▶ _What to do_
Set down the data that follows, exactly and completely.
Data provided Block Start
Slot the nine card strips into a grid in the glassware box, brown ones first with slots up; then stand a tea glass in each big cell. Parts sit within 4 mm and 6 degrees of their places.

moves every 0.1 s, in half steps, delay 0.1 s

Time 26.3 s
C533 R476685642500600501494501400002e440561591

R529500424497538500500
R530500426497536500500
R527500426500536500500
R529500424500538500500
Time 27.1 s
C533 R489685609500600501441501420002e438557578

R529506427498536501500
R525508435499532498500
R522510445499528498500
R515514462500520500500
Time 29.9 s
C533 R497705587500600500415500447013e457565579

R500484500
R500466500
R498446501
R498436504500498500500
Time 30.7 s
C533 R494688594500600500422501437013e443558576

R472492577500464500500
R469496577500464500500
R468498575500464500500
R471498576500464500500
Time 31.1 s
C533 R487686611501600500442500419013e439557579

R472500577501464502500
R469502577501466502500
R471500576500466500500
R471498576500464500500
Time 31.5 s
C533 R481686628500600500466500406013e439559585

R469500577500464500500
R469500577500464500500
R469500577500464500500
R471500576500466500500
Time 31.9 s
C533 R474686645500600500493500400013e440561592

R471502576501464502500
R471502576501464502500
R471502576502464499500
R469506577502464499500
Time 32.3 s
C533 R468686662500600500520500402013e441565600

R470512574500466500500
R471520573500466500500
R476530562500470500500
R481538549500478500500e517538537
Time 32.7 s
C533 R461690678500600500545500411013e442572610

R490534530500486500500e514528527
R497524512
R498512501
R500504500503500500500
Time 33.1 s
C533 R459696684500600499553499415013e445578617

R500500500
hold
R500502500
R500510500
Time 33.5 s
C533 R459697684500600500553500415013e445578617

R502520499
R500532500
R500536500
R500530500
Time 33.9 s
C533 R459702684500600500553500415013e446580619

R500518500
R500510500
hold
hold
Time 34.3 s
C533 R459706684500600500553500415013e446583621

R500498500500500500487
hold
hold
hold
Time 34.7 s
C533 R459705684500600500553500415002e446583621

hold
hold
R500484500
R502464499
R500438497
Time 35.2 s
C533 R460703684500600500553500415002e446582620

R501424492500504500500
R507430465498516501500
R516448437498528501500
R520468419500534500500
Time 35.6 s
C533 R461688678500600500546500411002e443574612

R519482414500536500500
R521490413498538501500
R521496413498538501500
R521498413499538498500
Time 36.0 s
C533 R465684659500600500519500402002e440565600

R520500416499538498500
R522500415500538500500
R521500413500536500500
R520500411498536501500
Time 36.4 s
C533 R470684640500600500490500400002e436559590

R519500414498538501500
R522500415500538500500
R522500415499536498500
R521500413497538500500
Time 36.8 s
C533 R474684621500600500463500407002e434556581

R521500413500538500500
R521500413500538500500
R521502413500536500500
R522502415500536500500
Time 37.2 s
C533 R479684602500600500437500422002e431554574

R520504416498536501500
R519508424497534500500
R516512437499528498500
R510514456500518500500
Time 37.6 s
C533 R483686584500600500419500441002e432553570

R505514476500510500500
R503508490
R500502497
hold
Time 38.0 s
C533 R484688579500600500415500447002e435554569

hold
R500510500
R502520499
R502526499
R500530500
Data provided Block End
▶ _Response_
Slot the nine card strips into a grid in the glassware box, brown ones first with slots up; then stand a tea glass in each big cell. Parts sit within 4 mm and 6 degrees of their places.

moves every 0.1 s, in half steps, delay 0.1 s

Time 26.3 s
C533 R476685642500600501494501400002e440561591

R529500424497538500500
R530500426497536500500
R527500426500536500500
R529500424500538500500
Time 27.1 s
C533 R489685609500600501441501420002e438557578

R529506427498536501500
R525508435499532498500
R522510445499528498500
R515514462500520500500
Time 29.9 s
C533 R497705587500600500415500447013e457565579

R500484500
R500466500
R498446501
R498436504500498500500
Time 30.7 s
C533 R494688594500600500422501437013e443558576

R472492577500464500500
R469496577500464500500
R468498575500464500500
R471498576500464500500
Time 31.1 s
C533 R487686611501600500442500419013e439557579

R472500577501464502500
R469502577501466502500
R471500576500466500500
R471498576500464500500
Time 31.5 s
C533 R481686628500600500466500406013e439559585

R469500577500464500500
R469500577500464500500
R469500577500464500500
R471500576500466500500
Time 31.9 s
C533 R474686645500600500493500400013e440561592

R471502576501464502500
R471502576501464502500
R471502576502464499500
R469506577502464499500
Time 32.3 s
C533 R468686662500600500520500402013e441565600

R470512574500466500500
R471520573500466500500
R476530562500470500500
R481538549500478500500e517538537
Time 32.7 s
C533 R461690678500600500545500411013e442572610

R490534530500486500500e514528527
R497524512
R498512501
R500504500503500500500
Time 33.1 s
C533 R459696684500600499553499415013e445578617

R500500500
hold
R500502500
R500510500
Time 33.5 s
C533 R459697684500600500553500415013e445578617

R502520499
R500532500
R500536500
R500530500
Time 33.9 s
C533 R459702684500600500553500415013e446580619

R500518500
R500510500
hold
hold
Time 34.3 s
C533 R459706684500600500553500415013e446583621

R500498500500500500487
hold
hold
hold
Time 34.7 s
C533 R459705684500600500553500415002e446583621

hold
hold
R500484500
R502464499
R500438497
Time 35.2 s
C533 R460703684500600500553500415002e446582620

R501424492500504500500
R507430465498516501500
R516448437498528501500
R520468419500534500500
Time 35.6 s
C533 R461688678500600500546500411002e443574612

R519482414500536500500
R521490413498538501500
R521496413498538501500
R521498413499538498500
Time 36.0 s
C533 R465684659500600500519500402002e440565600

R520500416499538498500
R522500415500538500500
R521500413500536500500
R520500411498536501500
Time 36.4 s
C533 R470684640500600500490500400002e436559590

R519500414498538501500
R522500415500538500500
R522500415499536498500
R521500413497538500500
Time 36.8 s
C533 R474684621500600500463500407002e434556581

R521500413500538500500
R521500413500538500500
R521502413500536500500
R522502415500536500500
Time 37.2 s
C533 R479684602500600500437500422002e431554574

R520504416498536501500
R519508424497534500500
R516512437499528498500
R510514456500518500500
Time 37.6 s
C533 R483686584500600500419500441002e432553570

R505514476500510500500
R503508490
R500502497
hold
Time 38.0 s
C533 R484688579500600500415500447002e435554569

hold
R500510500
R502520499
R502526499
R500530500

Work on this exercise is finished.